Inhibition of platelet aggregation by native and desialised alpha-1 acid glycoprotein.

作者信息

Costello M, Fiedel B A, Gewurz H

出版信息

Nature. 1979 Oct 25;281(5733):677-8. doi: 10.1038/281677a0.

Abstract

The alpha-1 acid glycoprotein (orosomucoid; AAG) is a normal constituent of human plasma (650+/-215 microgram ml(-1)) which increases in concentration as much as fivefold in associations with acute inflammation and cancer, and thus is recognized as an acute phase protein. AAG consists of a single polypeptide chain, has a molecular weight of 44,100, and contains approximately 45% carbohydrate including 12% sialic acid; it is the most negatively charged of the plasma proteins. Certain of the biological properties of AAG are related to its sialic acid content; thus, clearance and immunogenicity of AAG are markedly increased on desialisation. The biological functions of AAG are largely unknown.
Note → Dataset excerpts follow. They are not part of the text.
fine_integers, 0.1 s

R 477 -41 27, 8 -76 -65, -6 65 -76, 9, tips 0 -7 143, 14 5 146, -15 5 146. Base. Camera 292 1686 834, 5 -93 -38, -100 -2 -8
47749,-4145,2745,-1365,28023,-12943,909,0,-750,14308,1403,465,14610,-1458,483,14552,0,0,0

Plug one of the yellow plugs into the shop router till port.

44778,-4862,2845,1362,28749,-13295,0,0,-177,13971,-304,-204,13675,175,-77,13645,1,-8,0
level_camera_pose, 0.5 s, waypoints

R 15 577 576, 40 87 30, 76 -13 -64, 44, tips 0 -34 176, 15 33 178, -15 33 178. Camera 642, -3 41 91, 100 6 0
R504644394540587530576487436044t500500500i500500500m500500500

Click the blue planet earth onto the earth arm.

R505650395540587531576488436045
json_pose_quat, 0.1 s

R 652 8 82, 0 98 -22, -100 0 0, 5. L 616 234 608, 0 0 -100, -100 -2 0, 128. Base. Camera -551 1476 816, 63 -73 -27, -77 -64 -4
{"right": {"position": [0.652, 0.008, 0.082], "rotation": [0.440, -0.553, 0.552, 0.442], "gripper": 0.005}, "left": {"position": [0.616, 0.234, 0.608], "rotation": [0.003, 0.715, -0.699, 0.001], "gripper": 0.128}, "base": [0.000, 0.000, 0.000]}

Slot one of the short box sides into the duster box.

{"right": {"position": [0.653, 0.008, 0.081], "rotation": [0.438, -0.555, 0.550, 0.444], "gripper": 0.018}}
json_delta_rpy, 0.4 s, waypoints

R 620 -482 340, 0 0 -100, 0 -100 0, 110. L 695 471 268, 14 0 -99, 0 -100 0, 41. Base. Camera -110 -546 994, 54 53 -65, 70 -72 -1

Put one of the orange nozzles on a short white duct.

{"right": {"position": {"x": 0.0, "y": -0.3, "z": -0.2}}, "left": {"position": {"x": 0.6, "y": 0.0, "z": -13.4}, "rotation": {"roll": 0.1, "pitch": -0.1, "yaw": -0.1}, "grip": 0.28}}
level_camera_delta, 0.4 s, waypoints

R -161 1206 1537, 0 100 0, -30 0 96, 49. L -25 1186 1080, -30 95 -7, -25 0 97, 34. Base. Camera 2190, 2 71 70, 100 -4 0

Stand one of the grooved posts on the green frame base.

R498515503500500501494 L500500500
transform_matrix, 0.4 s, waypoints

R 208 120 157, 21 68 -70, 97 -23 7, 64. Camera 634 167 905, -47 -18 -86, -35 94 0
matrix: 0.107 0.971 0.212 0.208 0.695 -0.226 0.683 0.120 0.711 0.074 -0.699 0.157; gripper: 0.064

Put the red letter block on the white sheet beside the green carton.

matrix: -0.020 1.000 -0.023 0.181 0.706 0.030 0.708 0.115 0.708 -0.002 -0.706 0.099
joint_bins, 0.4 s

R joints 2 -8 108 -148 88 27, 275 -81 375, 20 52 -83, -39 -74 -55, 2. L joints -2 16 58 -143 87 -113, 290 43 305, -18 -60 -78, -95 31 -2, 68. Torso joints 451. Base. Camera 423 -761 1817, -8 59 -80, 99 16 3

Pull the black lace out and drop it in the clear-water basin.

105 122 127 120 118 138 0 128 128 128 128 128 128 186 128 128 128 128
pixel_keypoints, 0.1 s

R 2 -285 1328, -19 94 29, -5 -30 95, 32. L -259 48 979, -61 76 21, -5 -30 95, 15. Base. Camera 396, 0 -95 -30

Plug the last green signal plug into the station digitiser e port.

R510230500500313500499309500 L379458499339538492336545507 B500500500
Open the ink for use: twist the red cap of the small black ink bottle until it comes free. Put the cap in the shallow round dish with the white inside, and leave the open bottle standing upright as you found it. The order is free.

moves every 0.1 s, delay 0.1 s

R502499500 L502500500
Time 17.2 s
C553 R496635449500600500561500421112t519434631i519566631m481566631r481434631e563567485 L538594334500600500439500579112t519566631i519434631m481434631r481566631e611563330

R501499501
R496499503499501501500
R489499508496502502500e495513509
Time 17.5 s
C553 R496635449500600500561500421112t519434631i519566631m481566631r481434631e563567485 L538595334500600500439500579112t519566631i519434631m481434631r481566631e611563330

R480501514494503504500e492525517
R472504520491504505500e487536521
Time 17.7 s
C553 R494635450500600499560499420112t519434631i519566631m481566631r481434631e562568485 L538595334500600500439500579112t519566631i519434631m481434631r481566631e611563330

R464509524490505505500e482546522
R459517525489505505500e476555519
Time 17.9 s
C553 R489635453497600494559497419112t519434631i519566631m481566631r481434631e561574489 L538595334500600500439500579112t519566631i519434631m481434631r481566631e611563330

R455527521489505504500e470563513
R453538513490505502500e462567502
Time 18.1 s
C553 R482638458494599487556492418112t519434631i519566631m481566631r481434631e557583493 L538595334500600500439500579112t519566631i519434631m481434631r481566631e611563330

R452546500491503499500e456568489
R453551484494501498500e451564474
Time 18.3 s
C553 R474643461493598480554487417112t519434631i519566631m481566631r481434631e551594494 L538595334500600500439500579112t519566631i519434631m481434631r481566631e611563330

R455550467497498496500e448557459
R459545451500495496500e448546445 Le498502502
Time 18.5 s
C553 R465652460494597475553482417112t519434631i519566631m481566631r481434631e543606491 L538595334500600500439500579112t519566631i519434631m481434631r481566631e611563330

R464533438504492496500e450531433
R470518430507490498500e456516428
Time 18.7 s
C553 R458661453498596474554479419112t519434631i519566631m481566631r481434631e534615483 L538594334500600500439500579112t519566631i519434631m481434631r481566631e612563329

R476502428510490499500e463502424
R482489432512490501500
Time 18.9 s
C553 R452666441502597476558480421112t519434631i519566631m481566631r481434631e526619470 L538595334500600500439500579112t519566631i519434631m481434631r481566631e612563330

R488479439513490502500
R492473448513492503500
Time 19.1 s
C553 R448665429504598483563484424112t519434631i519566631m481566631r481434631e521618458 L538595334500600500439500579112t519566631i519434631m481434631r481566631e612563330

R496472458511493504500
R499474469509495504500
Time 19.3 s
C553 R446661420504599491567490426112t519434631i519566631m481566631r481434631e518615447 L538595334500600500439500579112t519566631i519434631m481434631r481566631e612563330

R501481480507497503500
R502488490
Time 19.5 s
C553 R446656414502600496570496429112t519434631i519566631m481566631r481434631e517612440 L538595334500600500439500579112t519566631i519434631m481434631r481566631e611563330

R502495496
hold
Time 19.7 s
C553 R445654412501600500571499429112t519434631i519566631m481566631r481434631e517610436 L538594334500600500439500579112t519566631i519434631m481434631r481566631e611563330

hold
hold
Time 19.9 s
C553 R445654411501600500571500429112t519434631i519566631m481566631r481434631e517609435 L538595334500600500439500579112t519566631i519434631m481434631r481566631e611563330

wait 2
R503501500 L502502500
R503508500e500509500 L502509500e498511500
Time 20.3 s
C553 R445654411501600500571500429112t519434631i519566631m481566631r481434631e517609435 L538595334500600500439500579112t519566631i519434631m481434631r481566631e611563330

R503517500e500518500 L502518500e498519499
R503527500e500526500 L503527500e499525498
AAG has the ability to inhibit certain lymphocyte re-activities including blastogenesis in response to concanavalin A, phytohaemagglutinin and allogeneic cells, and these inhibitory effects are enhanced in association with desialisation. In view of these observations, a report that unphysiologically large (5--15 mg ml(-1)) amounts of AAG inhibit the platelet aggregation induced by ADP and adrenaline, and evidence that a sialic acid-deficient species of AAG appears elevated in several chronic disease states, we compared the effects of AAG and its desialised counterpart (AAG-D) on platelet aggregation. We report that desialisation of AAG is associated with increased expression of activity inhibitory to the platelet aggregation otherwise observed on stimulation with ADP, collagen or thrombin.

摘要

α-1酸性糖蛋白(orosomucoid;AAG)是人体血浆的正常成分(650±215微克/毫升),在急性炎症和癌症时其浓度可增加至五倍之多,因此被视为一种急性期蛋白。AAG由一条多肽链组成,分子量为44,100,含有约45%的碳水化合物,其中包括12%的唾液酸;它是血浆蛋白中带负电荷最多的。AAG的某些生物学特性与其唾液酸含量有关;因此,去唾液酸化后AAG的清除率和免疫原性显著增加。AAG的生物学功能在很大程度上尚不清楚。AAG能够抑制某些淋巴细胞的再活性,包括对伴刀豆球蛋白A、植物血凝素和异基因细胞的增殖反应,而去唾液酸化会增强这些抑制作用。鉴于这些观察结果,有报道称非生理性大量(5 - 15毫克/毫升)的AAG会抑制ADP和肾上腺素诱导的血小板聚集,并且有证据表明一种缺乏唾液酸的AAG在几种慢性疾病状态下升高,我们比较了AAG及其去唾液酸化对应物(AAG-D)对血小板聚集的影响。我们报告称,AAG去唾液酸化与对ADP、胶原或凝血酶刺激时观察到的血小板聚集抑制活性的表达增加有关。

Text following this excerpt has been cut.